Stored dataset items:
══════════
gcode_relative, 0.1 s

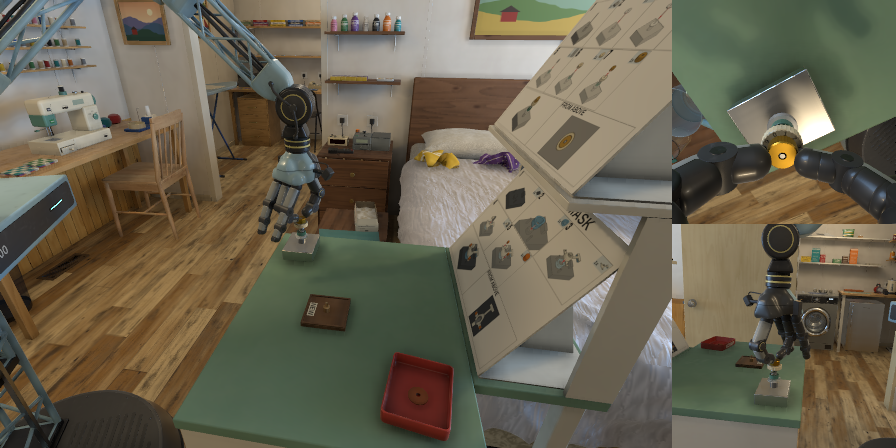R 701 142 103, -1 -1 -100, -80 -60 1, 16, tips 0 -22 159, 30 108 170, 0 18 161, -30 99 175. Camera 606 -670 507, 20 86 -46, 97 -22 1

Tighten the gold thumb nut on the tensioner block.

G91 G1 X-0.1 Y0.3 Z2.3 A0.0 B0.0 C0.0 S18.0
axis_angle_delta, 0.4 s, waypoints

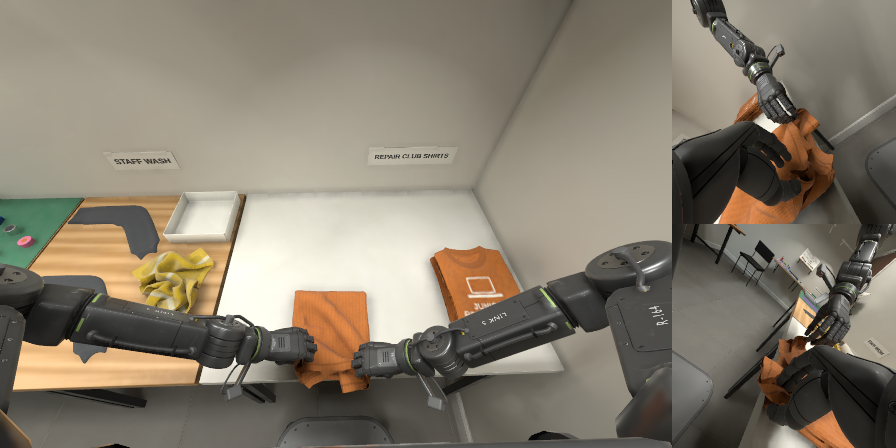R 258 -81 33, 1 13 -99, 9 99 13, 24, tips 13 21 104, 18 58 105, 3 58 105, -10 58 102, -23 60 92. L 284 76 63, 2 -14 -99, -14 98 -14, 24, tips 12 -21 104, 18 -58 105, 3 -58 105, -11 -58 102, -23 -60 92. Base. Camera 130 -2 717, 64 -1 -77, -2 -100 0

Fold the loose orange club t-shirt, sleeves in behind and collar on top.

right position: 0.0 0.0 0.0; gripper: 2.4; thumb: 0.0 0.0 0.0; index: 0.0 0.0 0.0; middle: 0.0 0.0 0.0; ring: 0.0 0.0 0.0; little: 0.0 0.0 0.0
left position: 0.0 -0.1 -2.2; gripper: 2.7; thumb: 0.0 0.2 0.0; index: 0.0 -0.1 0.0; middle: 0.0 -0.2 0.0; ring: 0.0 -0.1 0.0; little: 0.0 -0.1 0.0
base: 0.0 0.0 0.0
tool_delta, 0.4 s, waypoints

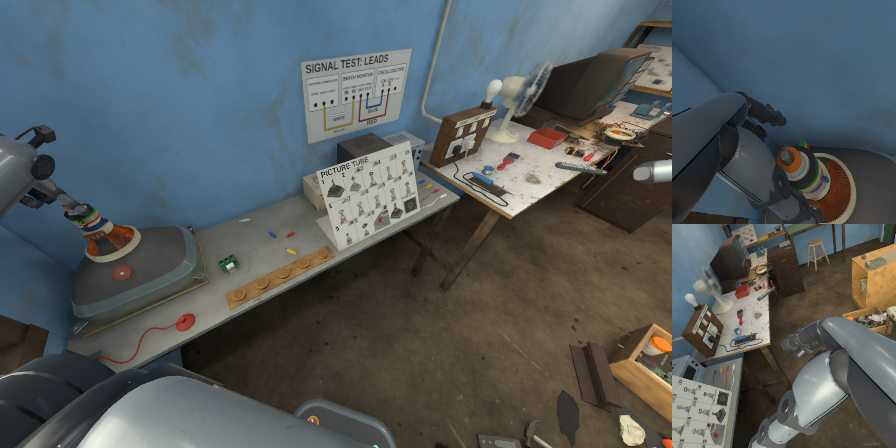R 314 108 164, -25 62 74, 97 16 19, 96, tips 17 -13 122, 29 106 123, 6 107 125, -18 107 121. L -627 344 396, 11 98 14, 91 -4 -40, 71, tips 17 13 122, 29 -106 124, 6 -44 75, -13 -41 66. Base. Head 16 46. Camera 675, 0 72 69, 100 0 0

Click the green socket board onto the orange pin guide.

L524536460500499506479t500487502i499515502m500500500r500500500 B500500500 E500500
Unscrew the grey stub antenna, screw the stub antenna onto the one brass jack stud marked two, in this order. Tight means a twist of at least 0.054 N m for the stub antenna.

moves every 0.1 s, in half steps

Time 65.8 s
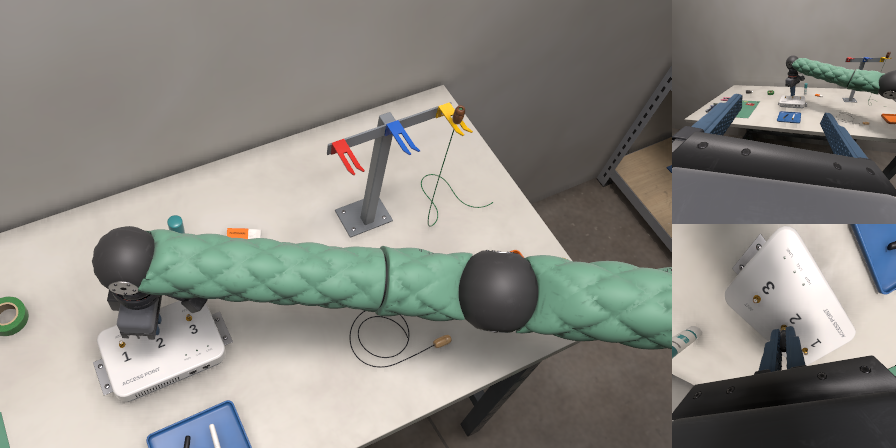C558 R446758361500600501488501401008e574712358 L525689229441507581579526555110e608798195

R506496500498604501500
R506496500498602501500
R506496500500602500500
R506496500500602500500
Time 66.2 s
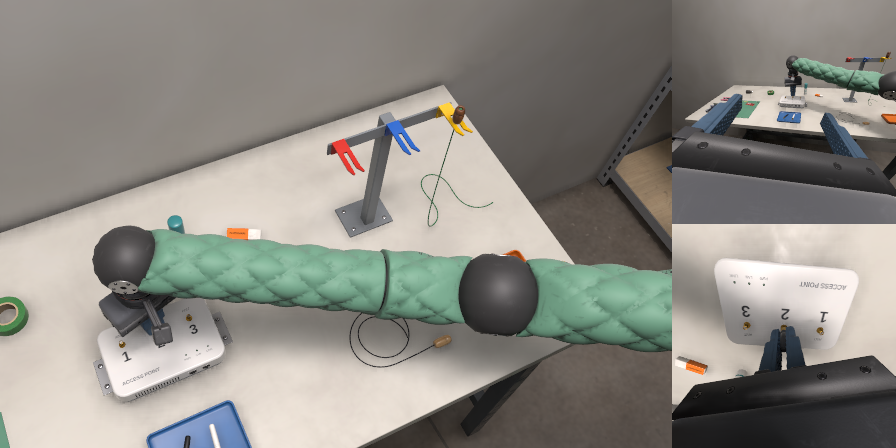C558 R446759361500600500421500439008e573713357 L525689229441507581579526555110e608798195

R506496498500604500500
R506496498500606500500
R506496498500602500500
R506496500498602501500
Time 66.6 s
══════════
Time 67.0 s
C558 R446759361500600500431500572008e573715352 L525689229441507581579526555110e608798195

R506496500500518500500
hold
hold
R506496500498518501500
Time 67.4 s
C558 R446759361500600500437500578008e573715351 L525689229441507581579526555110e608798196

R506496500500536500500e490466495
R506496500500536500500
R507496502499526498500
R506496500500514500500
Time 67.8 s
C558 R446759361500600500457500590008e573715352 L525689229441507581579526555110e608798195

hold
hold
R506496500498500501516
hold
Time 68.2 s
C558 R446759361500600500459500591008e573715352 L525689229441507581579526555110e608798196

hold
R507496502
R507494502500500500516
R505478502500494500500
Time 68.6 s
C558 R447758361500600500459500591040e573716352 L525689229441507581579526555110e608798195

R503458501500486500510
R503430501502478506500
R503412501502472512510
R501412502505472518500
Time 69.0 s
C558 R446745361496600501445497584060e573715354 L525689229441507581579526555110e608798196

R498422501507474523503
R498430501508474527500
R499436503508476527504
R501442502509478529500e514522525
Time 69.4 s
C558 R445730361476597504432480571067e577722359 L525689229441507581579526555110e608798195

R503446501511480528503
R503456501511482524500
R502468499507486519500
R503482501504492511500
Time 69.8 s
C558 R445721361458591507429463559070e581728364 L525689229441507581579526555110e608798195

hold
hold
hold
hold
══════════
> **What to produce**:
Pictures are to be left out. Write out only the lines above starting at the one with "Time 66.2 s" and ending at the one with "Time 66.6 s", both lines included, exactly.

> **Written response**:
Time 66.2 s
C558 R446759361500600500421500439008e573713357 L525689229441507581579526555110e608798195

R506496498500604500500
R506496498500606500500
R506496498500602500500
R506496500498602501500
Time 66.6 s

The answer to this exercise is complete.